Do elimination diets help?
Research in the 1970’s by Feingold claimed improvement with a diet that eliminated apples, grapes, lunch meats, sausage, hot dogs, and artificial flavors and colors. It was noted that a subgroup of children reacted adversely to a challenge of additives and preservatives.
A diet eliminating common food allergens has also been shown to be beneficial. These allergens include wheat cereals, nuts, cheese, cow’s milk, egg, chocolate, and citrus fruits. This elimination diet showed reduction in hyperactivity in 82% of children, with return to normal behavior for 29%. Subsequent studies have shown mixed results, and the role of the elimination diet in ADHD remains unclear.
Role of the ketogenic diet
As of now, there has not been a study that directly studies the effect of a ketogenic diet on humans with ADHD. However, there are promising findings from other studies.
A study focused on using the ketogenic diet for reducing seizure frequency in children also demonstrated improvement in ADHD-like symptoms in children without a clinical diagnosis of ADHD. Specifically, they observed significant improvement in motor functioning, self-help skills, attention, and social skills, suggesting a potential role in alleviating these typical ADHD symptoms.
In animal models of ADHD, a ketogenic diet appears to reduce hyperactive behaviors. These studies must be interpreted with caution and cannot readily be applied to humans.

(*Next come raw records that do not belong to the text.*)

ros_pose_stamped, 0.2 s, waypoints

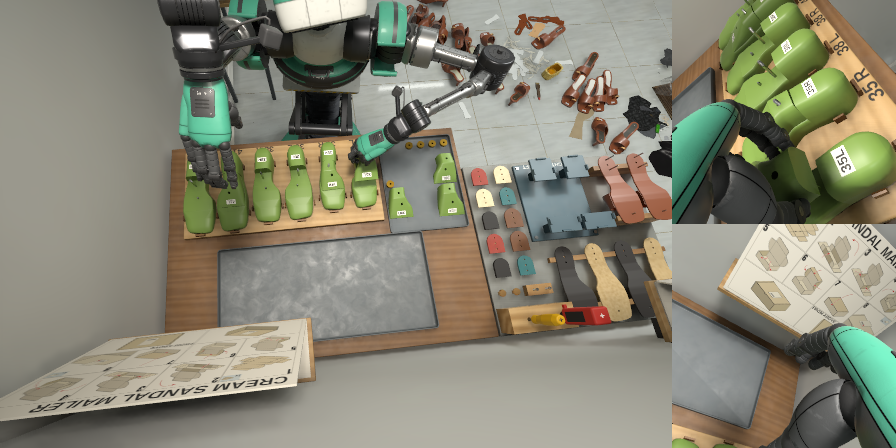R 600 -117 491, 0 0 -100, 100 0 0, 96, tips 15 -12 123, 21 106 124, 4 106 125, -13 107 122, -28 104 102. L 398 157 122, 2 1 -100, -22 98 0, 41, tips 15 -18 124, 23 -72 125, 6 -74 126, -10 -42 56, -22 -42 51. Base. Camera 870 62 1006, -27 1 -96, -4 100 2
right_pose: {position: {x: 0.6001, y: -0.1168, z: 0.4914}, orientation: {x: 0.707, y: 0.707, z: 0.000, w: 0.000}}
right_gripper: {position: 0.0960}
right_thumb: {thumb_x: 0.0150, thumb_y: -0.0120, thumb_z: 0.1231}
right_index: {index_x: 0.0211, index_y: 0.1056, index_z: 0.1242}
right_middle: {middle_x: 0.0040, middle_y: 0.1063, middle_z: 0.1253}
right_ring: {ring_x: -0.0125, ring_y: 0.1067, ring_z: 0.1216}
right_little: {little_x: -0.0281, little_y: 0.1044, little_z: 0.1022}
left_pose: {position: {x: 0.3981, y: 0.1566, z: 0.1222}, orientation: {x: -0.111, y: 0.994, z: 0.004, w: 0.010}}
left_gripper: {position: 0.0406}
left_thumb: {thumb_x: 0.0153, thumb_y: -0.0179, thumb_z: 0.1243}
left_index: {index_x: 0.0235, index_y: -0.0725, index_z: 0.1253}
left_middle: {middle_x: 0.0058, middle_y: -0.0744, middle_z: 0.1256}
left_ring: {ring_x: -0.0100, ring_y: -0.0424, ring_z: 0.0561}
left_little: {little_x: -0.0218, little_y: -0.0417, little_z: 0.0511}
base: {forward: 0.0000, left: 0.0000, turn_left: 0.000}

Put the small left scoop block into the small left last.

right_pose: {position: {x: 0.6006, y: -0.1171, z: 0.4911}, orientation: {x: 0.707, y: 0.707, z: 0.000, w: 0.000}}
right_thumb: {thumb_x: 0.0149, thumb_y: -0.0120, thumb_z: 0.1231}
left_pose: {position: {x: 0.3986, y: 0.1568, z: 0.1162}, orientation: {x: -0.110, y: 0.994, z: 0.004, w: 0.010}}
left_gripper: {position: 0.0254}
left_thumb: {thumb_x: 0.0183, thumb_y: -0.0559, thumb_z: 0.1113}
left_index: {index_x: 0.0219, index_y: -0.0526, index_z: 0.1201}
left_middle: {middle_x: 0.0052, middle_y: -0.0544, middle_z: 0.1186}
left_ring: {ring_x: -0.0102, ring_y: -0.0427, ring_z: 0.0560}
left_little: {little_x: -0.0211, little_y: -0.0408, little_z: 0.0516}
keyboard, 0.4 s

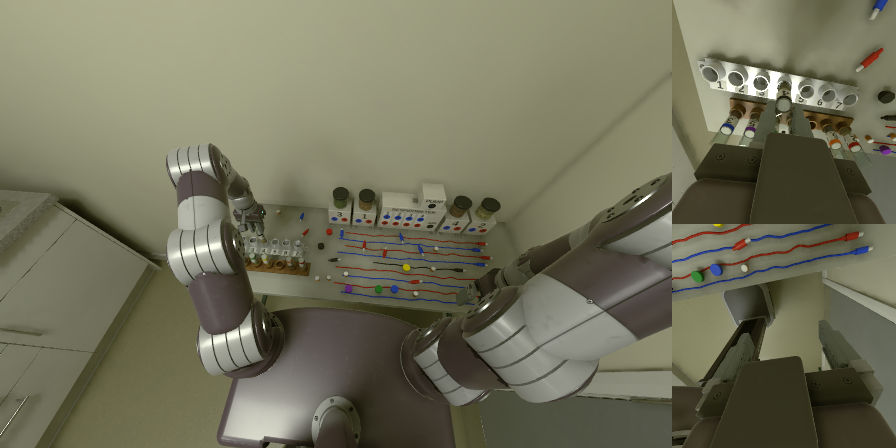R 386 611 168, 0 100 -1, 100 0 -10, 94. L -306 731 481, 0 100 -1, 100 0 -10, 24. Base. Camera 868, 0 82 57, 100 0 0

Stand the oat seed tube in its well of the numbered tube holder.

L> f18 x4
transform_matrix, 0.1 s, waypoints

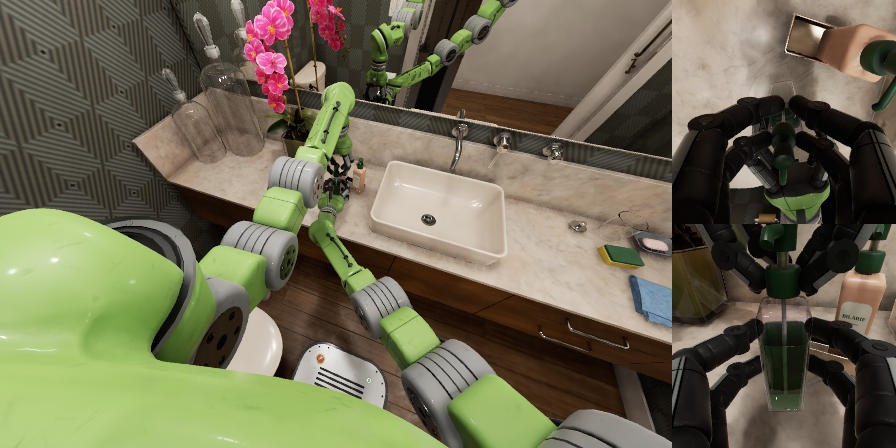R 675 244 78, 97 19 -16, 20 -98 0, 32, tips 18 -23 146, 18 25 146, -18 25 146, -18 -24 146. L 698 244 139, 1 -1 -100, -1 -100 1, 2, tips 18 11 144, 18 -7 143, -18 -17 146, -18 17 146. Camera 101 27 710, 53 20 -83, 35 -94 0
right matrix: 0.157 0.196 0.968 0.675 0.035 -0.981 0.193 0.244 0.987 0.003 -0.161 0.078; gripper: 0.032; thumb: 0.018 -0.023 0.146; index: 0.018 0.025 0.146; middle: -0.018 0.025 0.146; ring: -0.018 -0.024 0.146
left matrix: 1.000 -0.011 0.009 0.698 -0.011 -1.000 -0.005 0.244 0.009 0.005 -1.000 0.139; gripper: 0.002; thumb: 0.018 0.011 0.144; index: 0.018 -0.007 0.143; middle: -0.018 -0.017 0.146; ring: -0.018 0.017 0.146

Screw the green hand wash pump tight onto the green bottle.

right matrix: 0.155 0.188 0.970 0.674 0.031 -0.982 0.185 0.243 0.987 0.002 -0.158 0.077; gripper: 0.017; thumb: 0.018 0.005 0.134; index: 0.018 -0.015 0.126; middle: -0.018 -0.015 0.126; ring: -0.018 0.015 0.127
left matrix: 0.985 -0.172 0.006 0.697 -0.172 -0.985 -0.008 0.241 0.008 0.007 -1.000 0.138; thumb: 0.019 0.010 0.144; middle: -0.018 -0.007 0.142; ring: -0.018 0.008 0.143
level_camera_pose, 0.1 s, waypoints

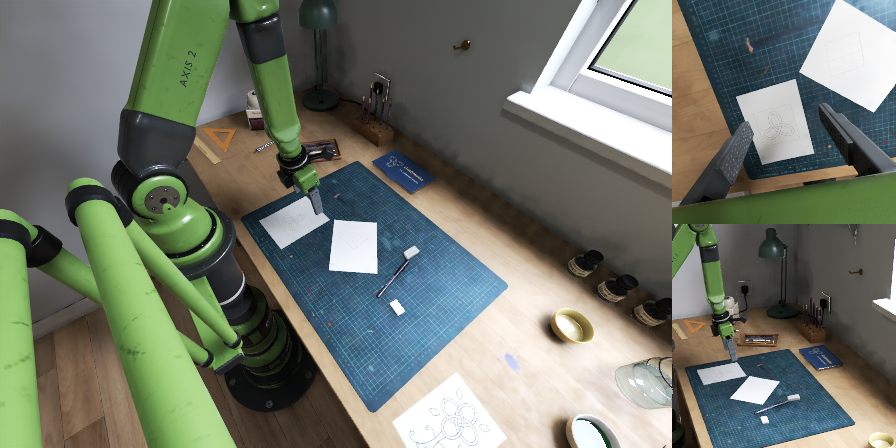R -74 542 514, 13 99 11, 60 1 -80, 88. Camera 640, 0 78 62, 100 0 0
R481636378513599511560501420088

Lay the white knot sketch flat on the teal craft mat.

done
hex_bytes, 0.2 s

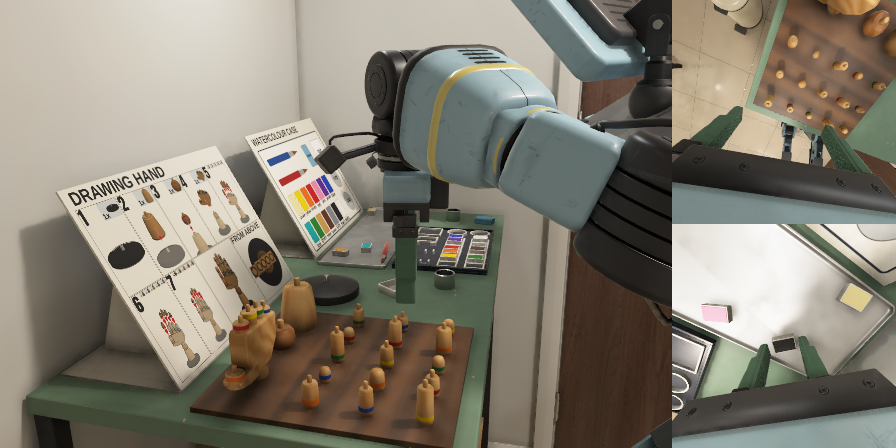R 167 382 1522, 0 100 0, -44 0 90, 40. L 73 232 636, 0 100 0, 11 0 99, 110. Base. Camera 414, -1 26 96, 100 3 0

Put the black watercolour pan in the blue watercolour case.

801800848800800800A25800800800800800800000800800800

While these are promising results, further research is needed to evaluate the effects of a ketogenic diet approach in human subjects.
Strategies for ADHD
- Avoid sugar
- Avoid simple carbs
- Avoid artificial food coloring
- Avoid processed foods
- Do not use food as a distraction
- Do not use food as a reward or punishment
- “No” means no. Do not cave
- Make the healthy choice the easy choice. Reduce barriers – make healthy snacks more available
- Enforce family mealtime – establish routine, minimize distractions
- Consider elimination diet to identify food sensitivities
- Track response to questionable foods
- Aim for “slow-release” meal in AM for steady glucose throughout the day – e.g. low in carbohydrates, higher protein and fat
- Consume omega-3 fatty acids – oily fish, supplements, etc. (recommended 300-600 mg/day)
There are many research findings that suggest that metabolic health plays an important role in ADHD, both in causation as well as management. Unfortunately, we are lacking high-quality, repeatable studies to clearly delineate that relationship. Given what we know about the rest of brain health, however, it stands to reason that metabolic health should be addressed in the comprehensive management of individuals with ADHD, particularly in regards to nutrition.